Dubai has made great strides towards being the center for sukuk listing globally. The total number of listed sukuk on NASDAQ Dubai and Dubai Financial Market accounts for $ 31.7 billion across 42 listed sukuk. Bursa Malaysia–which had previously been the most active—has the same number of listed sukuk but only two-thirds the total value of sukuk listed, the more important figure for secondary market trading.
Secondary market liquidity has been a hot topic in Islamic finance for years because, as a consequence of supply lagging demand, most buyers prefer to hold sukuk to maturity. Alternative methods of generating activity that also generate market depth to make pricing more robust have been slow to develop as no agreed upon Islamic repo alternative is used widely in the market.
Hamed Ali, CEO of NASDAQ Dubai, said one other area Dubai could work on is the repo market. A reference paper released by the International Islamic Financial Market in 2012 (I’aadat Al-Shira’a) described commodity murabaha transactions collateralized with sukuk as one possible structure for Islamic repo. Tri-party repo would also be a possibility because it would avoid concerns with bay’ al-ina’ that would be part of any repo product which mirrored the transaction legs of a conventional repo (sale and future repurchase).

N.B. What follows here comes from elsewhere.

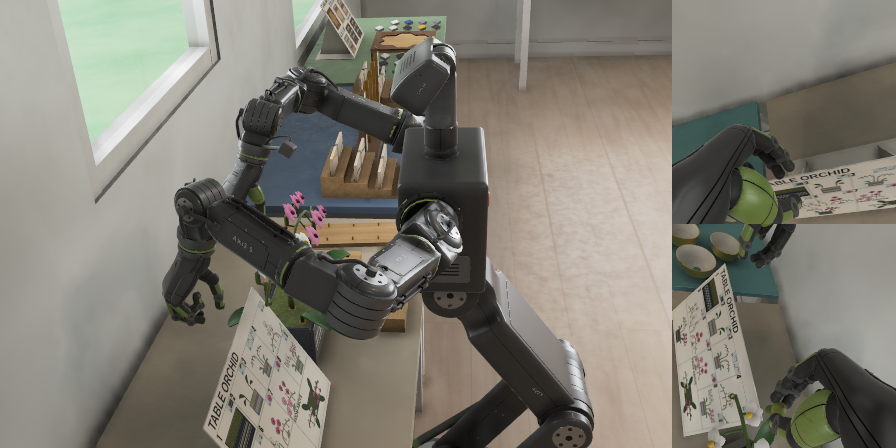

However, there is a more limited share of sukuk listed on Dubai’s exchanges that would be well suited for repo based on size and ratings. A higher percentage of sukuk being of benchmark size is an advantage because these sized sukuk tend to be more actively traded (so market prices are closer to their true value than less actively traded sukuk). However, 40% of the sukuk listed on Dubai’s exchanges are not rated (and about 10% of those that are rated sukuk are not investment-grade) which may limit the appeal for using them as collateral, particularly for banks. Banks are big users of repo but may be limited in the amount of unrated collateral they accept.
Competition from Bursa Malaysia, the second largest market for sukuk listings, is limited by the market being more domestically focused with smaller issuers and more in Ringgit. However, more of the sukuk are rated. Malaysia’s central bank rules allow repo transactions involving sukuk but requires them be nonconvertible, investment-grade sukuk. Further in Dubai’s favor are its proximity to many large Islamic banks and having a sukuk market composed of 100% international (USD-denominated) sukuk. Competition in attracting cross-border repo transactions may be hindered by competition from London.
Although fewer sukuk are listed in London (the outstanding volume of sukuk limits the value of Islamic repo because of limits on rehypothecation), many of them are also listed in Dubai and London has a natural advantage of being a global financial system. Most commercial disputes are judged under English law and the London Metals Exchange is used widely for commodity murabaha transactions which may be part of the repo structure, so London may be able to capture more of the cross-border repo activity.
Any formalized system offering cross-border repo would be welcomed by Islamic banks given the huge shortage of opportunities to generate liquidity from sukuk holdings without selling them. Encouraging or mandating a ratings requirement for listed sukuk could help build the collateral necessary for Islamic repo.